25 Temmuz 2009 Cumartesi

Pencere

Gittikçe monotonlaşan hayatın girdabına kapılmadan yaşamak için hepimiz farklı şeylerin peşinde koşuyoruz vakit bulabildiğimizce. İş yerlerimiz ve evlerimiz arasında sıkışan hayatlarımız, sahip olduğumuz hayal gücümüzü sınırlı şekilde kullanmamıza neden oluyor. Yetiştirilmesi gereken işler, hedefler, telefonlar ve emailler arasında kaybolduğumuz işyerinden çıktığımızda da trafikte kaybediyoruz kendimizi.

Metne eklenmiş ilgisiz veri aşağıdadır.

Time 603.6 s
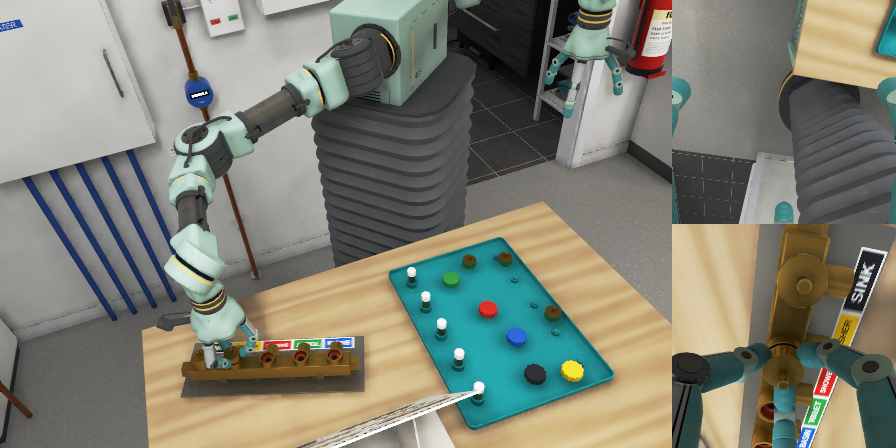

Bin bir güçlükle eve attığımız bedenimizi beslemeye ve dinlendirmeye gayret ederken aslında daha da yoruyoruz farkında olmadan. Boş boş bakılan televizyon dizileri ve internette izlenilen bir kaç dakikalık kısa filmler ile geçiştiriyoruz akşamlarımızı. Oysa en heyecanlı diziden daha enteresan olaylar hepimizin hayatının içinde var. O izleyip de güldüğümüz kısa videolar da bu hayata dair. Biz izleyici olarak ekran başında kalmayı tercih ettiğimiz sürece hayat da bize monoton gelmeye devam edecek. Ne zaman ki ekrandaki pencereleri kapatır, evdeki pencereleri açıp dışarı bakmaya başlarız, o zaman hayatın keyfini daha çok çıkartırız.